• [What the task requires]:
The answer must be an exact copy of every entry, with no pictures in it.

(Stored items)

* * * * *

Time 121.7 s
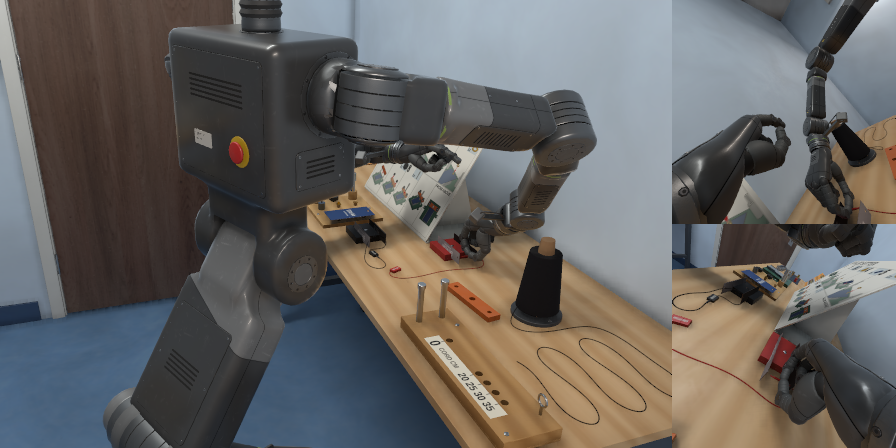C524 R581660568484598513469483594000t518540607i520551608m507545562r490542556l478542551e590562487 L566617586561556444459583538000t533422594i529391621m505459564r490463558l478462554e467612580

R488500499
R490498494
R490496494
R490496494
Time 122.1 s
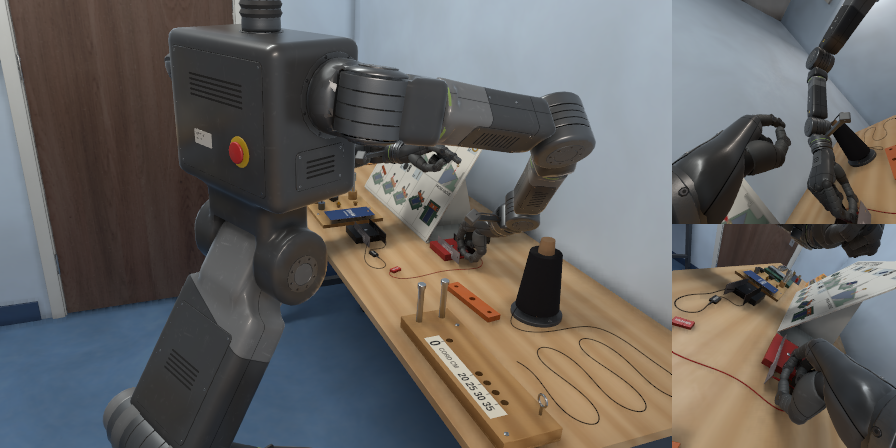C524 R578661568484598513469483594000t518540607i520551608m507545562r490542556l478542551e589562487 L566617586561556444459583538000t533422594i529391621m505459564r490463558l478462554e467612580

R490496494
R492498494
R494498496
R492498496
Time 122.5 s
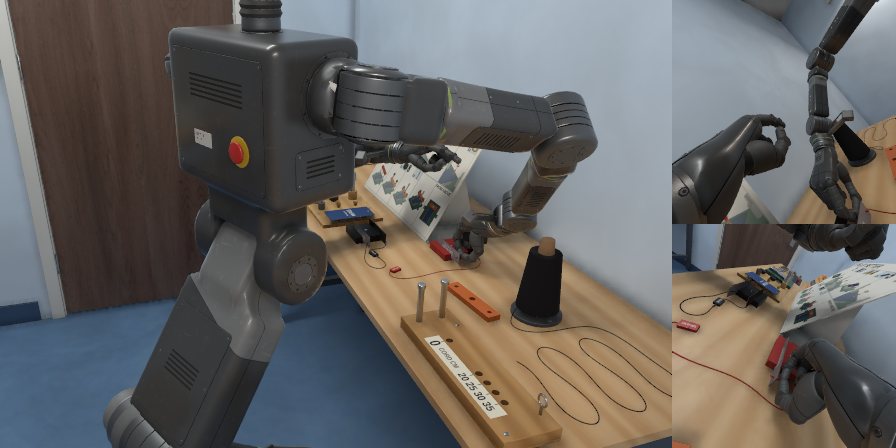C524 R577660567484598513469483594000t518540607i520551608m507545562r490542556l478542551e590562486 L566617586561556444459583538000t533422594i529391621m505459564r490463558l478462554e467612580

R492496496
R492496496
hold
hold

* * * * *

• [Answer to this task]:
Time 121.7 s
C524 R581660568484598513469483594000t518540607i520551608m507545562r490542556l478542551e590562487 L566617586561556444459583538000t533422594i529391621m505459564r490463558l478462554e467612580

R488500499
R490498494
R490496494
R490496494
Time 122.1 s
C524 R578661568484598513469483594000t518540607i520551608m507545562r490542556l478542551e589562487 L566617586561556444459583538000t533422594i529391621m505459564r490463558l478462554e467612580

R490496494
R492498494
R494498496
R492498496
Time 122.5 s
C524 R577660567484598513469483594000t518540607i520551608m507545562r490542556l478542551e590562486 L566617586561556444459583538000t533422594i529391621m505459564r490463558l478462554e467612580

R492496496
R492496496
hold
hold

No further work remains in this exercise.